自覚している悪癖の1つ。現実の反動か、ゲームではフレンドとのやり取りをお座なりにしてしまっていた。
そう、オクタウィ臼に限った話ではない。黒潮丸やらジマーマンやら、頻繁にメッセージを送ってくる相手のは未読が溜まってしまっていた。
目を逸らしてうどんを啜る。
うん。味わうどころではない。
くつくつと笑ったオクタウィ臼は、いつの間にか減ったうどんの替え玉を頼みながら言った。
「まあそれは良いとして、本題に入りましょうか」
「本題?」
頼みごとをされましてね。
そう口にしながらオクタウィ臼が右手を挙げる。
ガタリ、と後ろのテーブルから立ち上がる音がした。
「会いたいとのことで、連れてきてしまいました」
いやはや申し訳ない。
オクタウィ臼が形ばかりの謝罪をする中、テーブルの脇に子どもが立つ。
「──戦士よ」
聞き覚えのある声だった。
口調もどこかで耳にしたものだ。
ただ、子どもと関わったことがあっただろうか。
このゲームで交流のあった住人は全て記憶してあるくらいに少ないし、彼らは皆大人だったはず。

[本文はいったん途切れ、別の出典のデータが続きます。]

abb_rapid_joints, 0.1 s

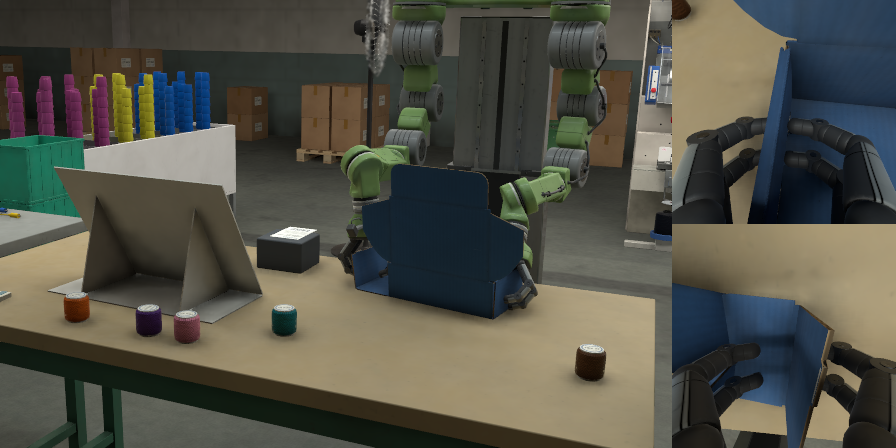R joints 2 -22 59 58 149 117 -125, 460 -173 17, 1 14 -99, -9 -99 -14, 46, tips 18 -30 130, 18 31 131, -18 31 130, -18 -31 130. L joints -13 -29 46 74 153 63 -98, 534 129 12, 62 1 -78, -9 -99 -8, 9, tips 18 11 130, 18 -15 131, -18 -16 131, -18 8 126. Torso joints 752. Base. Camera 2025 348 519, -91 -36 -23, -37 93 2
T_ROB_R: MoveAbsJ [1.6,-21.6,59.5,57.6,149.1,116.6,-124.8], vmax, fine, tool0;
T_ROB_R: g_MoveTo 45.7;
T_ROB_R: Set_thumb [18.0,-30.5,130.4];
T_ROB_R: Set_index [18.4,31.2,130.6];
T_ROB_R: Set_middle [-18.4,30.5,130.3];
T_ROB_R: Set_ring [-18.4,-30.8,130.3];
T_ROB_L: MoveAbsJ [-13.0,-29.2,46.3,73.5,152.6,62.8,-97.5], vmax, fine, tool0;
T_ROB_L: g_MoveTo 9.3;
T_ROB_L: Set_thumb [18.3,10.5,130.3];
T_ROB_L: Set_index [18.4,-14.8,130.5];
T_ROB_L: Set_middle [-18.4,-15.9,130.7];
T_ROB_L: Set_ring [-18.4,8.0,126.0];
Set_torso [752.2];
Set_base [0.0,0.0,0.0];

かといってプレイヤーというわけでもない。アイコンが異なる。
こいつはNPCだ。
「……あー、どなたかな?」
戸惑う私を笑うオクタウィ臼へ一瞬ガンを飛ばして、不満げな表情を浮かべた少年に問う。
柔らかく、かつ丁寧に。
子ども扱いをすれば話が拗れる。そんなことを直感的に悟っていた。
私の問いに少年はふん、と鼻を鳴らした。
予想はしていたが面白くないといった様子だ。引き絞られた唇がへの字に歪んでいる。
「仕方のない男だ」
そう言うや否や。
瞬きの間に少年は甲冑に身を包んでいた。
音もない刹那の換装。
変身ヒーローなら落第であろうそれは良い。
騎士の鎧。そちらに驚いた。
何故なら私は一度目にしたことがあるからだ。
叩いて伸したことすらあった。
「昇格戦の時の……!」
「ハッ! ようやく思い出したか」
鎧を震わせ少年が笑った。
素顔は初めて見るのだから分かるわけがないだろ。喉まで出かかった呟きをどうにか呑み込んだ。
代わりに飛び出したのは疑問だ。
「……何をしに、来たんだい?」
そう問えば、少年は真っ直ぐに私を指差した。
磨き抜かれた鎧が周囲を反射していた。
目を丸くした私が映っている。
「決まっているだろう」
少年は告げる。
──リベンジマッチは客人だけの特権じゃない、と。